Accadde un bel giorno che Emergency di Gino Strada, «un personaggio a cui è difficile dire di no» («Tanti amori», ed. Feltrinelli, 2013, pag. 208), chiamò Gianni Mura a dirigere un nuovo mensile: «Accettando la sua proposta mi era sembrato di rendermi utile, mettendomi in gioco e a disposizione delle loro necessità». Poi, le cose non andarono per il meglio e Gianni si amareggiò per la prematura chiusura disposta dalla figlia di Strada.
Non ricordo se proprio nel primo numero del nuovo magazine Mura pubblicò un racconto inedito di Fabio Stassi, lo scrittore… ferroviario (un giorno, se vi va, vi racconto la sua storia di pendolarismo «con la collina di Spoon River fuori dal finestrino e l'universale commedia umana di una popolazione immaginaria a riempire lo scompartimento») cui voglio un mondo di bene.
Così, grazie al talento cristallino e al gran fiuto di Gianni Mura, conobbi Stassi; portentoso come Fabio descriva in chiave autobiografica «Lo Svedese», il protagonista del romanzone di Philip Roth: «Ero di pelle così chiara che mi chiamavano lo Svedese, nonostante in realtà fossi ebreo.

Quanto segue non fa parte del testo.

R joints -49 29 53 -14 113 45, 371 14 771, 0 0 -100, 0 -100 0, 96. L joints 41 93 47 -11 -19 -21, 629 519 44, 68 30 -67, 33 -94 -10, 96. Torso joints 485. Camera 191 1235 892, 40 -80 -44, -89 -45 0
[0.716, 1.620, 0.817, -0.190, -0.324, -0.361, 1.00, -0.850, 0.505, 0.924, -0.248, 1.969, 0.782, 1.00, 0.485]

Alto, biondo, atletico, buono fino al midollo, invulnerabile come un dio. Un predestinato al sogno americano. Uno che non faceva mai cose sbagliate, che eccelleva in tutto: nello sport, nello studio, nell'impresa, che non cedeva all'ira».
Se non avete mai letto «Pastorale americana» di Roth o «Holden, Lolita, Zivago e gli altri», ed. Minimum Fax, 2010, dalla cui pag. 305 ho tratto il passo che precede, allora è ora di colmare la lacuna.